3QFY11 revenues Rs3.1 bn 3% higher than our est. of Rs3 bn
Revenues at US$69 mn were 3% higher than our est. of US$67 mn and up qoq from US$55 mn in
2QFY11. Revenues from carotenoid were Rs150 mn in 3QFY11, same as reported in 2QFY11. In
1HFY11, Divis had been facing slowdown in orders as clients were reducing inventory level. This
led to the lower quarterly sales of US$55-58 mn which has now increased to US$69 mn in
3QFY11.
PAT at Rs983 mn, 3% lower than our est. of Rs1 bn
EBITDA margin at 38% was higher than 33% in 2QFY11, lower than our est. of 41%. However,
other expenses, up 24% yoy, were higher due to one-off expenses of Rs60 mn on account of
repairs in Unit 1 ahead of US FDA inspection expected in 1QFY12E. Adjusting for this, EBITDA
margin at 40% was 100 bps lower than our est. Staff costs and manufacturing expenses were up
20% and 37% yoy due to (1) mid-year salary reviews and (2) increase in power costs. Product mix
was skewed towards generics with 51% of sales coming from generics segment in 3QFY11, same
as that seen in 1HFY11. Other income at Rs100 mn was higher than our est. of Rs60 mn due to (1)

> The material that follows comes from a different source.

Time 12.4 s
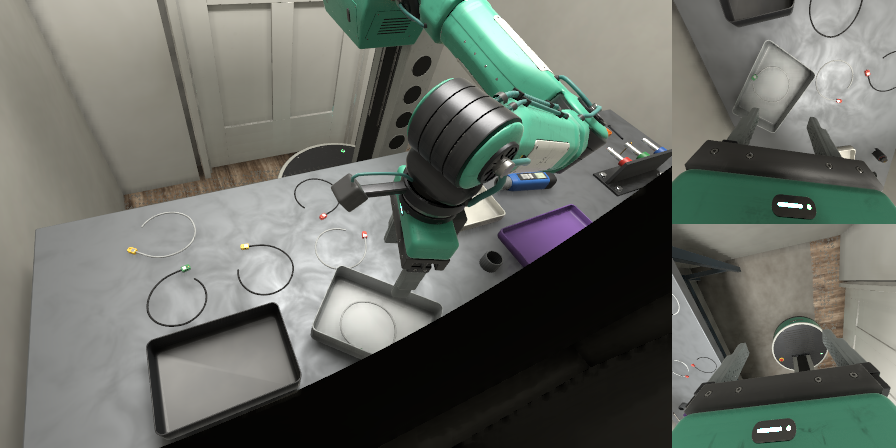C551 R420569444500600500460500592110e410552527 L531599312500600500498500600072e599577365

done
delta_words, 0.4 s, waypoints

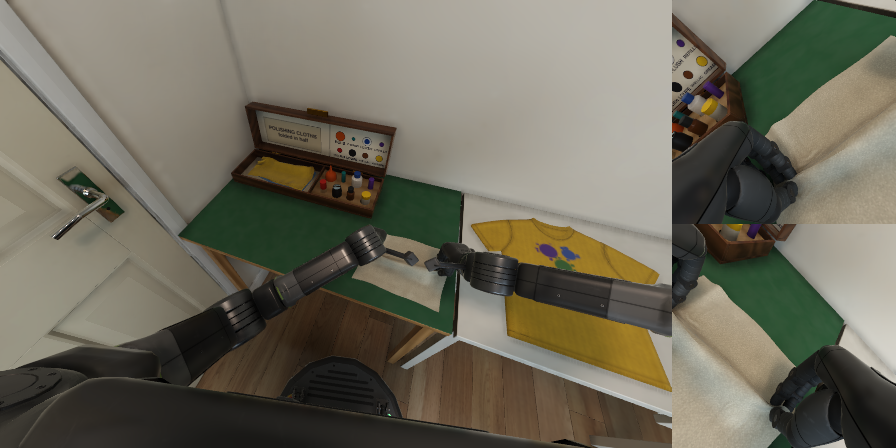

dividend income from investments and (2) bunching up of export benefits.
Divis expects sales growth of at least 20% in FY2012E
According to Divis, effect of destocking by global innovators is over and the company is seeing
normalization of business as witnessed in 3QFY11. Divis expects at least 20% sales growth
implying revenues of US$75 mn/qtr. While there were certain high-margin contracts in FY2010,
9MFY11 witnessed (1) pick-up in large volume business which was hit in FY2010 and (2) did not
have one-off high-margin contract implying 37% margin in 9MFY11 is base business margin.
Maintain REDUCE with lower PT of Rs700 (18X FY2012E), leave our FY2011-12E est. unchanged
We expect sales growth of 28% in FY2012E (US$80 mn/qtr) and EBITDA margin returning to
43% vs 40% reported in 3QFY11. Despite optimistic assumptions, we find stock expensive at
current levels, wait for better entry point. We value Divis at (1) 18X FY2012E EPS, (2) cash/share of
Rs44.
Key takeaways from our call with DIVI management
Divis maintains positive growth outlook and expects revenue growth of at least 20% in
FY2012E implying quarterly run rate of US$75 mn/qtr. We think this is conservative and
estimate sales run rate of US$80/qtr which implies 28% sales growth.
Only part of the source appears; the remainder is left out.